Company Filing History:
Years Active: 2022
Title: Shunan Guo: Innovator in Predictive Technologies
Introduction
Shunan Guo is a prominent inventor based in Shanghai, China. He has made significant contributions to the field of predictive technologies, particularly through his innovative patent. His work focuses on utilizing advanced neural networks to analyze and visualize outcomes based on historical data.
Latest Patents
Shunan Guo holds a patent titled "Predicting and visualizing outcomes using a time-aware recurrent neural network." This patent discloses systems and methods that predict and visualize outcomes based on past events. The analysis application encodes a sequence of events into a feature vector, which includes a numerical representation of each event's category and timestamp. By applying a time-aware recurrent neural network to this feature vector, the application can generate a set of future events, each associated with a probability and predicted duration. Additionally, it produces a sequence embedding that contains information about predicted outcomes and temporal patterns observed in the sequence of events. The application further employs a support vector model classifier to compute the likelihood of categorical outcomes for each event in the probability distribution. This innovative approach allows for the modification of interactive content based on the predicted categorical outcomes and probability distribution.
Career Highlights
Shunan Guo is currently employed at Adobe Inc., where he continues to develop cutting-edge technologies.
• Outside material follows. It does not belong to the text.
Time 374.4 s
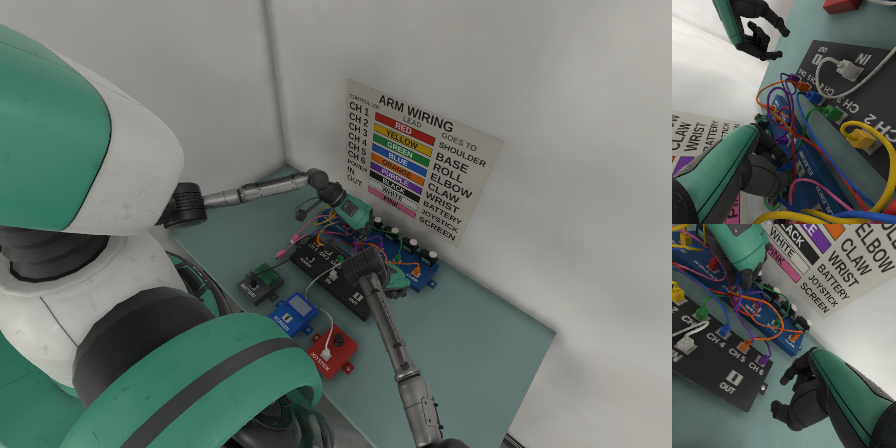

His work at Adobe has positioned him as a key player in the realm of predictive analytics and machine learning.
Collaborations
Shunan collaborates with talented individuals such as Fan Du and Eunyee Koh, contributing to a dynamic and innovative work environment.
Conclusion
Shunan Guo's contributions to predictive technologies through his patent and work at Adobe Inc. highlight his role as a leading inventor in the field. His innovative approaches to analyzing and visualizing outcomes based on past events pave the way for advancements in various applications.